Progress Report 4/5/2023
SVM
Image Pre-Processing: extract important features
From RGB to HSV:
Hue, Saturation, Value (HSV) is another way to represent a image. rgb2hsv() returns HSV representation of the image.
Extract Dominant Colors
Edge Length
Edges are detected using Canny Edge Detection. Canny method gives the number of relatively sharp points (lines) in the image.
Sharpness
In order to determine how sharp the image is, we estimate the sharpness of the image from the image gradient. Below is the comparison between a sharper image and a blurry image.
2D-DFT
2D-DFT are computed by converting the images to gray scale. Originally, with RGB matrix, we have the image in shape of (256, 256, 3). After converting it to gray scale by fft2(), the shape becomes (256, 256, 1). However, there are significant lines on 2D-DFT only when there are sinusoidal oscillations in the grayscale image. In our case, the art images do not show much oscillations, as shown below.
Histograms
Color Histogram
Gray Histogram
SVM: data fitting and make predictions
Trained by 50000 images, and test the model on 10000 images. The Confusion Matrix is shown below.
Pre-processing
Image Normalization
The images are normalized with the mean and standard deviation for the entire dataset to improve the accuracy of the CNN and to prevent overflow.
The Neural Net Model
VGG-BN
A version of Visual Geometry Group - Batch Normalized(VGG-BN) is implemented.
The current challenge is making sure that there is no error in the algorithms before training the neural network. Since training will take a long time, we really want to make sure that everything is working as expected before training. This challenge can be resolved by having design reviews with the professor and the GSI.
Current Progress
The CNN model was trained for 3 epochs, reaching an accuracy of 40% on the testing data.
On the left is the confusion matrix, showing the probability of correct output given each category.
On the right is the running correctness during the training phase. The accuracy seem to be asymptotically approaching 40~50%. This issue could be solved by implementing a deeper convolutional layer in hope to pick up more details in the images.
Since the running accuracy is re-calculated every epoch, severe oscillation in the accuracy is observed at the beginning of each epoch. In addition, the accuracy improvement of the VGG toward the end of each epoch is better represented by the beginning of the next epoch.
We can take a similar approach to analyze a matrix, the gram matrix. Again, we start by extracting the feature maps of the desired image from the CNN. Since the feature maps have three dimensions (height, width, and channel), we can simplify later operations by flattening one of its dimensions first. Then by performing matrix multiplication with its transpose to measure the similarity between the rows of the flattened feature map.
If we are given 2 feature maps, one from the content image, and the other from the generated image, we can then use the equation on the right to calculate its content loss.
This equation resembles a Mean Square Error (MSE) function that calculates the squared ℓ2 distance between two convolutional feature maps.

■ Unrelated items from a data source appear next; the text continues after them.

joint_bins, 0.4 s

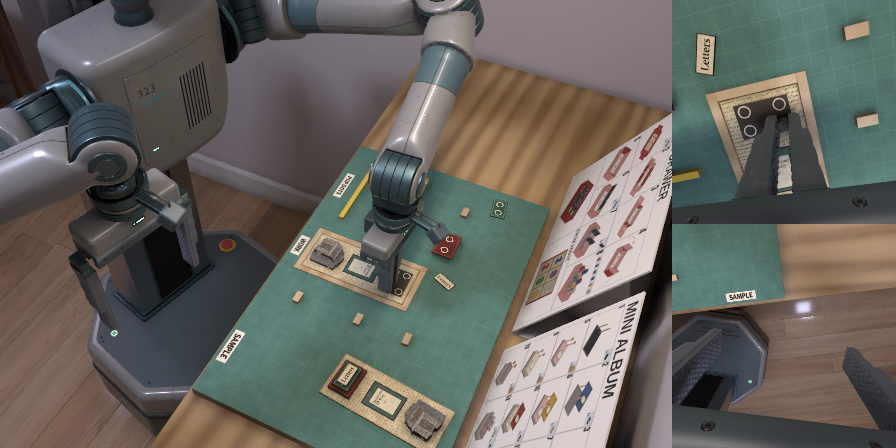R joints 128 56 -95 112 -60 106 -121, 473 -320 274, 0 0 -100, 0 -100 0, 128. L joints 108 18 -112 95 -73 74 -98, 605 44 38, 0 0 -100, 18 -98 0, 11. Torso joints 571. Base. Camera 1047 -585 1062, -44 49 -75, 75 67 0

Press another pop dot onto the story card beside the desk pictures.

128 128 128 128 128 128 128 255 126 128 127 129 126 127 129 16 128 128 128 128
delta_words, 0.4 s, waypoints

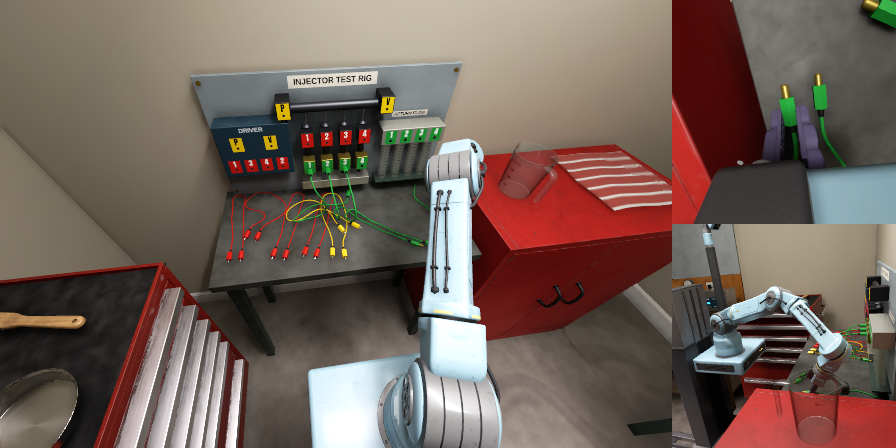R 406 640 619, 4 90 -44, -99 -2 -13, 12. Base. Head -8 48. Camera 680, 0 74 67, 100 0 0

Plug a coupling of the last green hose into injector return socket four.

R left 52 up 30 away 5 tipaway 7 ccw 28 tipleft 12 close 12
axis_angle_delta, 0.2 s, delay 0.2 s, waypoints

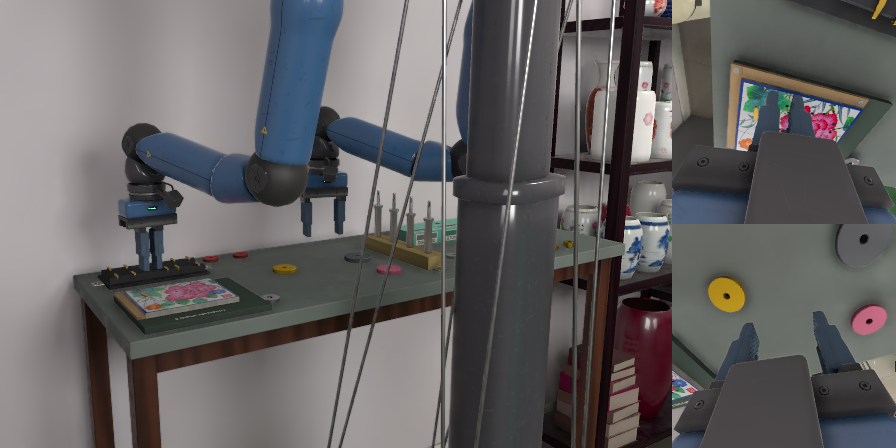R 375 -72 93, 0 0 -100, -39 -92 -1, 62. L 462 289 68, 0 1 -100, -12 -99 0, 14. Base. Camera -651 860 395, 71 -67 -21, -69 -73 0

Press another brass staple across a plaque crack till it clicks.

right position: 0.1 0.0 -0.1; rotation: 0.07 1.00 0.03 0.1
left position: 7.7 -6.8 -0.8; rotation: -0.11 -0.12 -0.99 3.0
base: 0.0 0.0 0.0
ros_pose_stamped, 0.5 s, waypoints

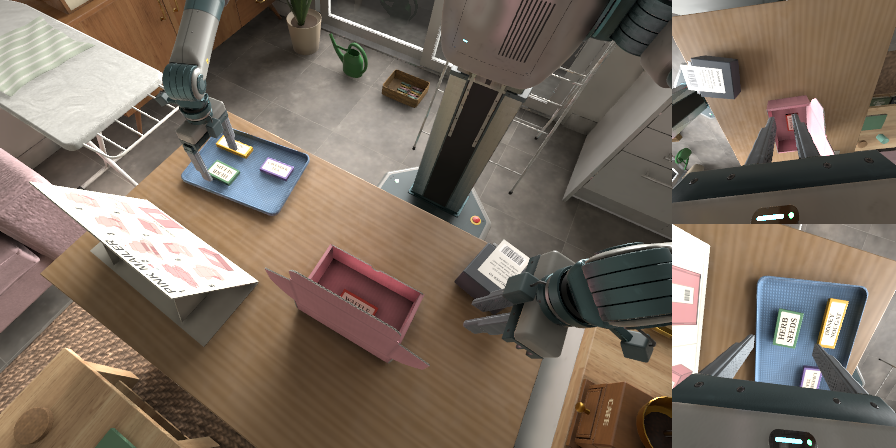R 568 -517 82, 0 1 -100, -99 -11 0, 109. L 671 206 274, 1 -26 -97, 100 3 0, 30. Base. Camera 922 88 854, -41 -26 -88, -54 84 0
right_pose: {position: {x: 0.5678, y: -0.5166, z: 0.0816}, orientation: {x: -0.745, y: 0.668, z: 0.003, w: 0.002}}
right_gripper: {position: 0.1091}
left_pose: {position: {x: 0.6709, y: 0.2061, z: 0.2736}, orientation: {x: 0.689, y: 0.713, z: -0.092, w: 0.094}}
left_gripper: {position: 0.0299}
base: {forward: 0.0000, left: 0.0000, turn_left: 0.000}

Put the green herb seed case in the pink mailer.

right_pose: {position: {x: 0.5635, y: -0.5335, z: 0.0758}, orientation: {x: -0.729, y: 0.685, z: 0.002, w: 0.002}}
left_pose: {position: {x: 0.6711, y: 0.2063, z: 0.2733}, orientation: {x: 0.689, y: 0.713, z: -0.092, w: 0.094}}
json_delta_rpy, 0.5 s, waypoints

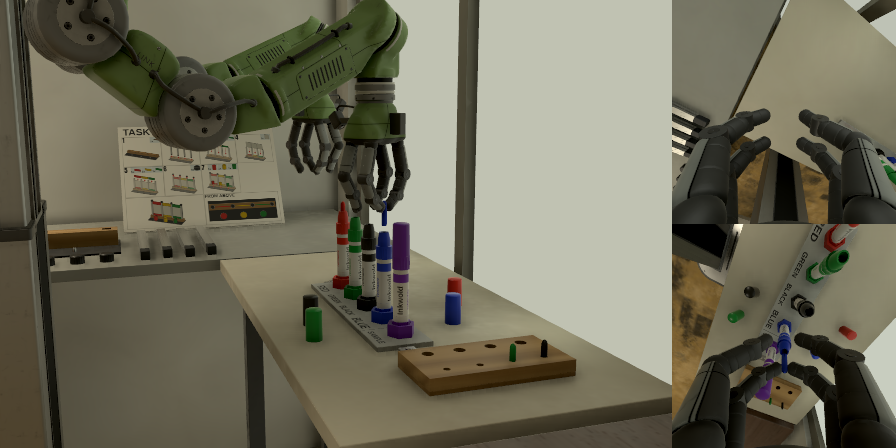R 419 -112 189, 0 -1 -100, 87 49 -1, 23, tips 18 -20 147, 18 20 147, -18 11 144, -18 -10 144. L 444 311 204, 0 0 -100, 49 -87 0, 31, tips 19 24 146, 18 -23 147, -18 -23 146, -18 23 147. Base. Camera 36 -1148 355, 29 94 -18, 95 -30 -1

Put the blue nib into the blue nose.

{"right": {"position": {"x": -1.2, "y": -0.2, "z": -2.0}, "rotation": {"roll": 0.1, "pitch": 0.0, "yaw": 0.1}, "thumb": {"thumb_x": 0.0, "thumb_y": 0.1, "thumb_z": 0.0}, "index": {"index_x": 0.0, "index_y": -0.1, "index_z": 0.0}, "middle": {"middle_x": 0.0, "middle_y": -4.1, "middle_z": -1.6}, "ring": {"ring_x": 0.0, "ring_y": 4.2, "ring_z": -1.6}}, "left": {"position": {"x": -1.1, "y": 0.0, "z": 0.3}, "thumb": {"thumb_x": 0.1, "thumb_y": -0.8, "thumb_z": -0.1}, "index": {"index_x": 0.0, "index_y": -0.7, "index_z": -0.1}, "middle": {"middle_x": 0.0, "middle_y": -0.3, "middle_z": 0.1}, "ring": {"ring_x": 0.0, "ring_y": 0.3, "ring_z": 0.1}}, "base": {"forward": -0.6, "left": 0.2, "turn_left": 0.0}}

If we then perform the gradient descent to minimize the content loss, we can achieve the goal of preserving the maximum amount of content from the input image.
Gram Matrix Visualized
The style loss is very similar to the content loss in ways that it uses Mean Square Error to calculate the distance between the generated style image with the input style image. This time the difference measured is the style image's gram matrix and the generated image's gram matrix. We can also add a weight parameter to help us easily tune the amount of style we want to preserve in the final generated image.
We can also perform gradient descent to preserve the most style.
Style Transfer
The team has very little experience with Generative Adversarial Networks (GAN). We started by reading over slides from EECS 504 and obtaining more knowledge through research papers and documents. So far, our group developed a general understanding of concepts like the gram matrix, Content Loss, and Style Loss. Based on our understanding of how GAN works, we chose a few images from ArtBench with distinct styles for the training of our GAN. We obtained A simple starter code from our GSI, Javier, and started the implementation of a few functions.
The challenge that we are facing right now is the inability to determine the correctness of the developed algorithms. We will check with Javier to make sure that our current understanding of GAN is accurate before implementing other functions.
What we've learned so far
We learned basic ideas about SVM, GAN, and CNN, and how to implement them in our program. We applied pre-processing techniques with the DSP tools that we learned in class, such as convolution, matrix representation, and change of basis. We gained experience with using machine learning libraries such as PyTorch.
Plans for the next step
Design review CNN with the GSI and professor, then start training a deeper version of VGG-BN with more convolutional layers.
GAN: After consulting with the GSI, we will revise our implementation of the essential functions like gram matrix, Content Loss and Style Loss, to make it more efficient to run. Then start training immediately.
Refine the input of the SVM, analyze the confusion matrix to see possible areas of improvement. We shall temporarily remove those art-styles that are often confuses the SVM model, and see how the SVM model work with the rest images. For those temporarily removed art-styles, we can develop additional SVM model for them separately. We should further investigate how different features affect classification results.